Backgrounder: Who Is Working?
by Maryann O. Keating, Ph.D.
For those between jobs, nothing puts a damper on Holiday cheer like Aunt Nellie’s inevitable question, “Now where did you say you were working?”
Although the U.S. unemployment rate of 4.1 percent approaches full employment, the actual number of people with jobs is two million below its prerecession peak (Edward Lazear, “The Incredible Shrinking Workforce,” The Wall Street Journal, Dec. 8, 2017, A17).
Fewer people are at work today in America than before the Great Recession.
The significant decrease in the proportion of Americans, 16 and older, working in this growing economy is not totally explained by baby boomers entering retirement. Rather, the decline in employment of those ages 25 to 54 accounts for much of the job deficit. Is this a serious issue and what are these potential workers doing?
During a recession, the number of people on disability rises, and, because their skills depreciate, re-entering the workforce becomes increasingly difficult. However, disability payments cannot explain decreased employment rates for those in their late twenties and early thirties.
Low labor force participation is a legitimate concern of government officials attempting to fund Social Security, Medicaid, and other programs dependent on payroll and income taxes. However, there is something distasteful about policies designed primarily to draw people into the labor force in order to tax them. Many of us view the highs and lows of working in the lab or on the line, in the shop or classroom, in dealing with patients or clients as a way of finding meaning and personal fulfillment. Nevertheless, the primary reason we agree to punch the time clock is to provide for ourselves and those for whom we are responsible.
An individual’s willingness to seek and accept paid employment is a function of compensation and take-home pay. It is also dependent on personal characteristics. Statistical techniques can be used to compare the characteristics of those young adults, ages 26-31, in full time employment with those working part time or opting out altogether. Results, presented here, are based on data for over 5,000 individuals participating in Department of Labor Statistics’ National Longitudinal Survey of Youth (Keating and Keating, “Characteristics of Young Adults Participating Full Time in the U.S. Labor Force,” Indiana Policy Review, Spring, 2014).
It was expected that educational attainment by age 26 would automatically translate into an increased likelihood of full time work, but results do not support this assumption.

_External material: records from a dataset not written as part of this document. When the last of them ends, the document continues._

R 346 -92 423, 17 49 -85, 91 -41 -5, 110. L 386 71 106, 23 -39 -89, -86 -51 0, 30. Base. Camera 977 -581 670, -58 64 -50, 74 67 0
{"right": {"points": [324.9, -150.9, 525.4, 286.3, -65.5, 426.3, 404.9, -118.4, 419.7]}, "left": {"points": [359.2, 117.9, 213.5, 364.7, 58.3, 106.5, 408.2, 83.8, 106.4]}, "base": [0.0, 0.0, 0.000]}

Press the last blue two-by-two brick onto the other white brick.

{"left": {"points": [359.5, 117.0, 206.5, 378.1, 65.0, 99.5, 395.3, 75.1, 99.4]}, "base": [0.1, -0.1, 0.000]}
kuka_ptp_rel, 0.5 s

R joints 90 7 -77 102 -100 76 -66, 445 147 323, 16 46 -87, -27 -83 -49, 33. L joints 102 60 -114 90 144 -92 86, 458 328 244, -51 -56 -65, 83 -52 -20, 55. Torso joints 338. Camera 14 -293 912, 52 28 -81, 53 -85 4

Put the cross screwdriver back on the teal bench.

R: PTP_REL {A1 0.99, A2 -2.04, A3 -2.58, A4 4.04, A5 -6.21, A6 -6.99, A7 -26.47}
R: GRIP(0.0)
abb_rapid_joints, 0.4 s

Potential earnings are more significant.
Economists theorize that whenever the wage offered an applicant is equal to or higher than the expected wage, an individual is more likely to accept that position. Our study confirms this. If a respondent locates a job paying a wage equal or higher than average for his or her educational level, the odds of full time work increase significantly; this is particularly so for males.
As expected, better health is positively and significantly associated with full labor force participation. Does having children reduce the likelihood of full time employment? Actually, having one or more children consistently increases the probability of full time labor force participation. The effect is stronger for women than men, but both males and females are willing to work in order to provide increased consumption for their own children.
For women, the state of being married, as compared with being single, separated, divorced or cohabitating, lowers the odds of full participation but the effect is not significant. On the other hand, marriage (and cohabitation to a lesser extent) significantly increases the odds of male full time work.
Certain personal characteristics associated with labor force participation are obvious. For example, being enrolled in any educational program reduces the likelihood of full time work for this cohort but more so for males. Also, time engaged in viewing television, used here as a preference for leisure versus wage income, is consistently and significantly associated with decreased odds for full time employment.
From October, 2016 to October, 2017, the Bureau of Labor Statistics reports an over 83,000 decline in Illinois’ labor force. During the same period, Indiana’s labor force grew by 12,000; this is good but lower than estimated population growth.
Given the current tightness in U.S. labor markets, low labor market participation rates may not persist as a serious problem. In November, the decline in the jobless rate among workers over 25 without a high school diploma was lower than any time since 1992. If rapid grown translates into increased take-home pay, people may get off the couch and into paid employment
A good rejoinder to Aunt Nellie’s question may be, “I fully expect to be employed in 2018, and actually refused two or three positions recently because the wage offered did not quite meet my expectations.”
Maryann O. Keating, Ph.D., a resident of South Bend and an adjunct scholar of the Indiana Policy Review Foundation, is co-author of “Microeconomics for Public Managers,” Wiley/Blackwell.